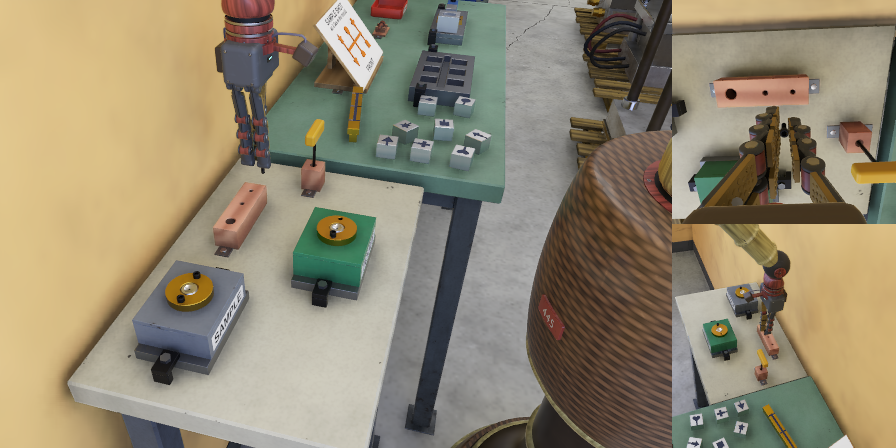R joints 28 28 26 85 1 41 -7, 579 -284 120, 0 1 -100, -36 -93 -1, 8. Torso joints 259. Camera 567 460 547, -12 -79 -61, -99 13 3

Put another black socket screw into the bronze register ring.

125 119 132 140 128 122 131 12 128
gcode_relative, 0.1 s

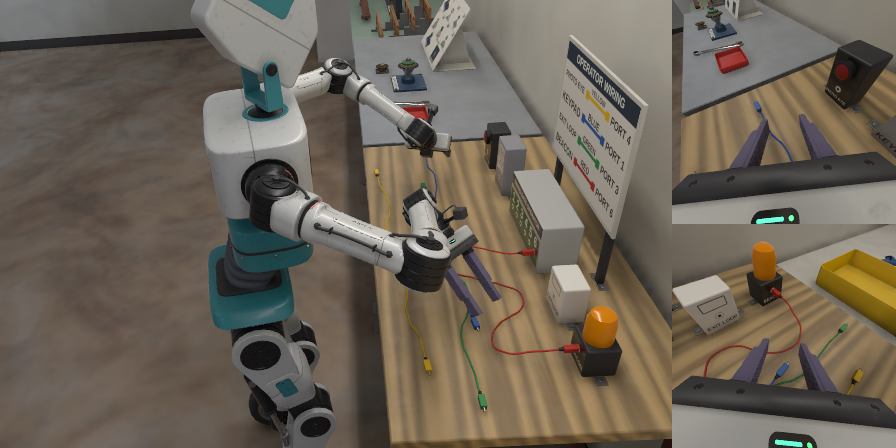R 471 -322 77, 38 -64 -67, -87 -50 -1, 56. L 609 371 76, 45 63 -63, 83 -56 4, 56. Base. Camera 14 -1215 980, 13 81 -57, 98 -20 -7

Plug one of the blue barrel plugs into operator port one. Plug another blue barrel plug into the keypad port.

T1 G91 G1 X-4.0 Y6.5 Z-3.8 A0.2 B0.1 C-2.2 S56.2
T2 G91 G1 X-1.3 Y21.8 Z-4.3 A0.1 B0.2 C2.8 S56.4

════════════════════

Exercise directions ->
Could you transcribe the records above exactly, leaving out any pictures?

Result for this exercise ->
R joints 28 28 26 85 1 41 -7, 579 -284 120, 0 1 -100, -36 -93 -1, 8. Torso joints 259. Camera 567 460 547, -12 -79 -61, -99 13 3

Put another black socket screw into the bronze register ring.

125 119 132 140 128 122 131 12 128
gcode_relative, 0.1 s

R 471 -322 77, 38 -64 -67, -87 -50 -1, 56. L 609 371 76, 45 63 -63, 83 -56 4, 56. Base. Camera 14 -1215 980, 13 81 -57, 98 -20 -7

Plug one of the blue barrel plugs into operator port one. Plug another blue barrel plug into the keypad port.

T1 G91 G1 X-4.0 Y6.5 Z-3.8 A0.2 B0.1 C-2.2 S56.2
T2 G91 G1 X-1.3 Y21.8 Z-4.3 A0.1 B0.2 C2.8 S56.4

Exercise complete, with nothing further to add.